This is going to be one of those "boring" posts that have a lot to do with Congress and the president and legislation and spending and all that. But trust me, it's important.
Republicans in Congress are an endangered species. They know they need to shake the label of the "Party of No" if they're going to survive. (Personally, I've never felt that saying "no" was necessarily a bad thing, but that could hardly matter less.) Anyway, aside from efforts to connect more personally with voters during the spring, they're also doing their jobs. Thank goodness, too, because the only way they're going to save their party is by saving or helping to save the country. In addition to the alternatives they offered to the stimulus bill, the omnibus spending bill, and the budget, House Republican leaders John Boehner and Eric Cantor have sent a proposal to President Obama for a series of government programs where spending could be reduced, streamlined, or eliminated altogether.
Last April, in response to the massive amounts of money appropriated in various pieces of legislation, Rep. Cantor requested that the president direct his Cabinet secretaries to find $100 million in savings to help relieve the burden to taxpayers. The president did so, but asked that House Republicans also look for savings. Today, the GOP has presented a list of recommendations that could save a combined $375 billion (yes, with a "b"). The full list can be read here.

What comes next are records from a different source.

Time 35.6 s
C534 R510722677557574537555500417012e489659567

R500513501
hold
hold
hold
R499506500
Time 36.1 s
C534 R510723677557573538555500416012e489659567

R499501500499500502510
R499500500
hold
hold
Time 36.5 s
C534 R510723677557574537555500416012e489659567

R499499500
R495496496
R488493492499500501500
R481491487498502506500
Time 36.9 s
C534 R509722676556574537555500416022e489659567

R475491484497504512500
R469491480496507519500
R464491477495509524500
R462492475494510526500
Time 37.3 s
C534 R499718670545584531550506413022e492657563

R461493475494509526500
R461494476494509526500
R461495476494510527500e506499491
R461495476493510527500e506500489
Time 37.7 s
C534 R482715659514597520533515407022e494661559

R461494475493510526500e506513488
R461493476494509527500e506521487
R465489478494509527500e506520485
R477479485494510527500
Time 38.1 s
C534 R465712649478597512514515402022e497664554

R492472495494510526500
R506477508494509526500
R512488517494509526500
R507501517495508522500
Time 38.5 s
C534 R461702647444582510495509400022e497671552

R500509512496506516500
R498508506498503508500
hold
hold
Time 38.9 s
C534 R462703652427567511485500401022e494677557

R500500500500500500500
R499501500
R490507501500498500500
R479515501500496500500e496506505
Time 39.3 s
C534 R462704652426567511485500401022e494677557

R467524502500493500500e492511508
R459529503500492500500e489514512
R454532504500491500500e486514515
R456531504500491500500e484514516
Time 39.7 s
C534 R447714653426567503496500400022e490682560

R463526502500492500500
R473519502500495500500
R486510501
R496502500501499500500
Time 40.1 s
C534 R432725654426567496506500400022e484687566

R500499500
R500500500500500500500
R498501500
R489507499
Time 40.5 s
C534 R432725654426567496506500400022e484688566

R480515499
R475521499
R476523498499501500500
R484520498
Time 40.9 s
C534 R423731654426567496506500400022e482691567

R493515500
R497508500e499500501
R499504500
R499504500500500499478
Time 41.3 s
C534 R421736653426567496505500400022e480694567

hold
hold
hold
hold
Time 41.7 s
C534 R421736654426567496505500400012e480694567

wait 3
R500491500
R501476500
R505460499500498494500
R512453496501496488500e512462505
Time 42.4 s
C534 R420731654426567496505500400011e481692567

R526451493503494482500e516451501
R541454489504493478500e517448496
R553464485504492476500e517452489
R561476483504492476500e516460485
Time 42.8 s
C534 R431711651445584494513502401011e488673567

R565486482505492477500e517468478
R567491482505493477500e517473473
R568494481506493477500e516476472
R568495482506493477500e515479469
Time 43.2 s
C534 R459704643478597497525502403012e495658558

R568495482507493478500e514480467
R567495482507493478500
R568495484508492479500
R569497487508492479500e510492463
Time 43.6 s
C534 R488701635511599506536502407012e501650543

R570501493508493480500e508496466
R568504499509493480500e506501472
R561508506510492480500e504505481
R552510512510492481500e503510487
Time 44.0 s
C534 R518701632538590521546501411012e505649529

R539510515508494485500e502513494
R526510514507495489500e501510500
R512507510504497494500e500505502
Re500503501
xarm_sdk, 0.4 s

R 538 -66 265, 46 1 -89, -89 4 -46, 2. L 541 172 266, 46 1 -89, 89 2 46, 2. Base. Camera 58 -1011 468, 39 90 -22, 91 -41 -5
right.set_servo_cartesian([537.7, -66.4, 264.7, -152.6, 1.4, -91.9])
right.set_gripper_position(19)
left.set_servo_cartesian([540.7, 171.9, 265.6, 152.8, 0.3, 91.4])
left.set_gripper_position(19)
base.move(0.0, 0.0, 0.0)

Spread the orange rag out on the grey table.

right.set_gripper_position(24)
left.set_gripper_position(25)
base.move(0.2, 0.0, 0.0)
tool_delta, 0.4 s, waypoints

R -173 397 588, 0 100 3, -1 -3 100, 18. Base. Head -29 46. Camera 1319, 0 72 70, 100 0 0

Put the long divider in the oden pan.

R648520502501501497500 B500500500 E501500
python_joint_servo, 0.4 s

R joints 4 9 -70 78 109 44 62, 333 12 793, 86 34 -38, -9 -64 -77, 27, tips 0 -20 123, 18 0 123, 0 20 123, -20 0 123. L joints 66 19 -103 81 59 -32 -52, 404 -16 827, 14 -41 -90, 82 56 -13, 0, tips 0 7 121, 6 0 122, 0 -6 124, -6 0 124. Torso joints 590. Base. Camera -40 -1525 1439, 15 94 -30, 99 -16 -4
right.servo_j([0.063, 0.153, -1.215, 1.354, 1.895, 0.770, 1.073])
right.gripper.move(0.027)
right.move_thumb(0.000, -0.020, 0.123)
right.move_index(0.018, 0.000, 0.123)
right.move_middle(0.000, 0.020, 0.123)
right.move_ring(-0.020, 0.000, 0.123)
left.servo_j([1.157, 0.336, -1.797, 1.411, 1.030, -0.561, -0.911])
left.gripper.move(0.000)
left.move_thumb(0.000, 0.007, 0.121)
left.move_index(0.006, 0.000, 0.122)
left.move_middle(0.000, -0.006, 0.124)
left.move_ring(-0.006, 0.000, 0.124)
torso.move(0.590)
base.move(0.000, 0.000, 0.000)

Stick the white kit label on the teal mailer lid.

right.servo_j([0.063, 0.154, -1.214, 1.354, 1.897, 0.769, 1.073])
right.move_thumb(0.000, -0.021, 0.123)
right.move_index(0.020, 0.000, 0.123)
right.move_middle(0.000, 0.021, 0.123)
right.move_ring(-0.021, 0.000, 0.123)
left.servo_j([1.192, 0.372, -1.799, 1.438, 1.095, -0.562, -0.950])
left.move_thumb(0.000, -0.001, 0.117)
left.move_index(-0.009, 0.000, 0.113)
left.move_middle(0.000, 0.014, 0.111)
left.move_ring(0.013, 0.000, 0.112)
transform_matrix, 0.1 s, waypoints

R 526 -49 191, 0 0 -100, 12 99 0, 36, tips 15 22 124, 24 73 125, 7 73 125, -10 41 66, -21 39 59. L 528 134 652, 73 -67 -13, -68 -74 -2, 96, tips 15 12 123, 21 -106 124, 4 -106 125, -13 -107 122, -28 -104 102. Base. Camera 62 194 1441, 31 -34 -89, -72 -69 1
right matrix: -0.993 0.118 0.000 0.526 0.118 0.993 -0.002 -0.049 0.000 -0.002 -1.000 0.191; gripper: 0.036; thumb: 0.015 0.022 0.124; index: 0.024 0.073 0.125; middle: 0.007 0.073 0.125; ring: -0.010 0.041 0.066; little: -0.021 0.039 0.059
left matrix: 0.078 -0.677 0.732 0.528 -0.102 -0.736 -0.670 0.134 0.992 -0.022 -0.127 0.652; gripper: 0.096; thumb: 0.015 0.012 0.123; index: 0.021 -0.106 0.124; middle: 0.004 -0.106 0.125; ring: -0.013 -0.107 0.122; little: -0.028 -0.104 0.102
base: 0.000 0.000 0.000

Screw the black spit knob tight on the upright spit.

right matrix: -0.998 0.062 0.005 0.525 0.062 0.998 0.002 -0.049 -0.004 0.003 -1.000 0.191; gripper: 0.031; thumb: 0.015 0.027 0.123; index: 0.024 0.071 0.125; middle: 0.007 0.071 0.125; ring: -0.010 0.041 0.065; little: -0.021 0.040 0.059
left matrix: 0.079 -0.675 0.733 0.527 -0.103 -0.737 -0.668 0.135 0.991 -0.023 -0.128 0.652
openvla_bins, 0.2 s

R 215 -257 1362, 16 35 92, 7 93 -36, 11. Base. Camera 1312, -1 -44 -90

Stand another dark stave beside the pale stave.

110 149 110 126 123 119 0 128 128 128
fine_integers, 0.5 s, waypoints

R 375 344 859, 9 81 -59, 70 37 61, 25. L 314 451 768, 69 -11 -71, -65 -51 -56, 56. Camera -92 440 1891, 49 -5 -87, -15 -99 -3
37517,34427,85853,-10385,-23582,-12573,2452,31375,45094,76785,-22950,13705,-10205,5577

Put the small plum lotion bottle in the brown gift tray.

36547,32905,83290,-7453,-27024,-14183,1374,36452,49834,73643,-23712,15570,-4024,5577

The list is twenty pages long, and has over forty specific proposals. I've read it, and I encourage all of you to, as well; but for those who prefer not to spend their evenings combing through proposed legislation (i.e. "normal people"), I've included some of my personal favorites.
Common Sense Spending Limits
While Congress and the President both agree that so-called "discretionary" government spending is always assumed to rise from one year to the next, it seems like they should have put a cap on those spending increases a long time ago. Republicans would prefer to freeze all spending increases, but the proposal is to limit the increases so that they don't grow faster than inflation does. In theory, this could save $317 billion over five years all by itself.
But they're not through yet.
Require New Programs To Be Paid For
Something that has always bothered me about Congress (for as long as I've ever thought about it, anyway) is that, since they control the budget and taxes, they can basically add as many programs to the budget they want and raise taxes as high as they need to in order to pay for it. You'd think that the threat of getting voted out of office would impose a certain amount of restraint, but I think we all know that it doesn't. Democrats and Republicans alike just keep adding programs and raising the price tag.
What about a new way to enforce a little discipline? This part of the proposal requires that, for every new program Congress wants to add, it has to reduce or eliminate funding for another one. This not only keeps spending at a consistent level, it demonstrates priorities. Which programs are most important to the government? How far does it really want to extend its reach? And how will they defend these actions to the voters? The exact wording of the proposal is "The merit of every new proposal ought to be judged based on whether it is more important than something the government is already doing." Good advice.
Opportunity To Review Legislation
This, it should be obvious, is where Congress is required to enforce a mandatory review period, in this case 72 hours, before passing any legislation. I don't have to tell anyone how important it is that members of Congress actually read legislation before they pass it. I'm sure most people remember the huge AIG bonus scandal when Congress passed a $787 billion dollar stimulus bill, the final version of which not one senator or representative actually read all the way through. From the time the final 1,100-page bill was drafted to the time it was passed was less than a day. Whether you're talking about hundreds of billions of dollars or free snail mail privileges, the government should be required to pay attention to their jobs.
Most of the rest of the proposal deals with specific government programs; reforming certain practices to be more cost-effective; enforcing eligibility requirements for certain entitlements; and so forth. Some of the cuts and reductions won't be very popular, on either side of the political aisle, but we're in a serious bind. The country is going bankrupt. Everyone, everywhere is trying to deal with this problem. If you think the proposals the Republicans are making will help, then write to as many people in Washington as you can telling them to support their plan. If you think the proposals will hurt, then say that instead. But this is the budget; the government's lifeline; one of those things that touches every single one of us eventually, so whatever you do, do not ignore it.